Thursday the eighth of January, and bloody damned early in the morning to boot, was a hellish cold day for London. Had Lewrie his druthers, he'd have worn two boat-cloaks and a carriage blanket round his knees, but his impending trial had become a Nine-Day Wonder, no thanks to the many tracts, cartoon prints, and "bought" newspaper articles put out by the Reverend William Wilberforce's Society for the Abolition of Slavery in the British Empire the last year, entire, so Lewrie could hardly disguise himself any longer, nor could he swaddle himself against the weather, either. Reluctantly, he flung back the boat-cloak to reveal his gilt-laced uniform coat, and the hundred-guinea presentation sword given him by the East India Company after a sea fight against a French frigate in the South Atlantic that saved a small convoy of "John Company" ships returning from India, in 1799.
And, despite his wariness of pick-pockets (and eyes darting for signs of "Three-Handed Jenny"), Lewrie was thronged by gentlemen and ladies wishing to take hands with him, by people fluttering portrait prints of the artist de Koster's charcoal life sketch (now available from Mr. Brydon's shop in Charing Cross) for him to sign with pencil in the margins.
Ye'd think I'm Nelson, fresh from the Battle of the Nile, not a slave-crimper! Lewrie ruefully told himself, and wondering if he'd attract the same sort of acclaim should he be found guilty and carted off to the gallows, a few days hence. And would he have to put on the same confident and affable show, to "Go Game" as a convicted highwayman?
"God bless you, sir! Good on yer! Might you do me the honour of inscribing? Best of luck t'ye this day, sir! Me son served wi' ye in th' old Jester sloop, Cap 'm, un' The Devil take those horrid Beaumans, and God uphold the right, I say, Captain Lewrie!" came from dozens as he slowly made his way up the broad steps to the welcoming doors, now standing wide open despite the cold, and visibly blasting waves of warmth from the interior.
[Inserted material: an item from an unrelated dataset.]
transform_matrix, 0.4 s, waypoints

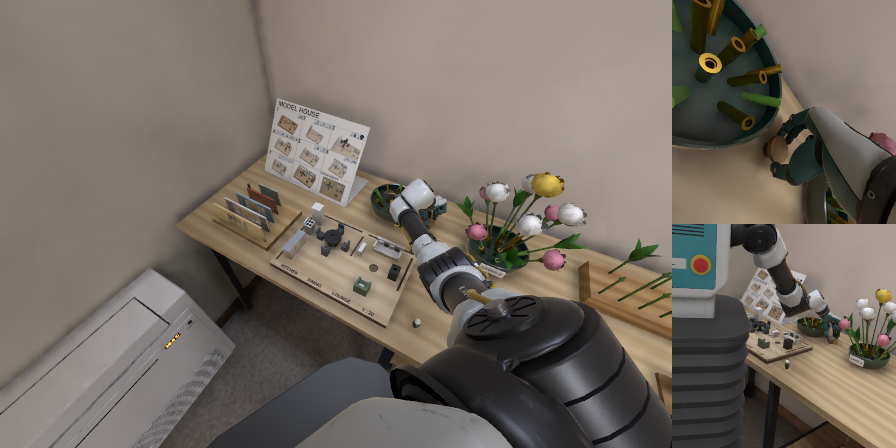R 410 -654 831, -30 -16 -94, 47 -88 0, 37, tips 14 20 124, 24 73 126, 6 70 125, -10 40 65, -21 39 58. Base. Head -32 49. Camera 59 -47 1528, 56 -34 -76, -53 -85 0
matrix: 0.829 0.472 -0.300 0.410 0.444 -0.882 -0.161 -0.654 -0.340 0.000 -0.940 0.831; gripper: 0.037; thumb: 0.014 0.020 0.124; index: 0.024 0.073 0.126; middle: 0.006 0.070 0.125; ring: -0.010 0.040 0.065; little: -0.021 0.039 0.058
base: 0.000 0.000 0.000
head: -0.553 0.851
Calls for "Abolition of slavery, throughout the British Empire, now!" were followed by " 'Ere, oo's 'at git?" with the faint cry of "Thief, thief!" from the edge of the crowd, out by piles of shovelled-away snow, now gone grey from coal smoke grit and frozen half to ice. Thankfully, it was not directed at Lewrie, but at some clumsy pick-pocket, who was sprinting away as fast as his legs could carry him, with or without the object of his craft, pursued by a clutch of men.
Oh, there were some stout and prosperous-looking men, heavily and expensively overcoated against the chill, who stood far back at the edges of the crowd, round to either side of the top of the steps, who glowered at him; men engaged in the sugar trade, which utterly depended on slave labour for their crops men in the tobacco, rice, rum, and cotton imports, and men in the West Indies and American shipping businesses, which maintained the infamous Triangle Trade of British gewgaws to Africa, slaves in exchange to the Americas and West Indies, then raw goods back to Great Britain. Any threat to slave economies would mean utter ruin to their fortunes. Sadly, among those silently jeering men were several senior officers of his own service; most-like muttering "that bloody bastard, Lewrie"-there were more than a few who'd formed that opinion of him during his twenty-year naval career!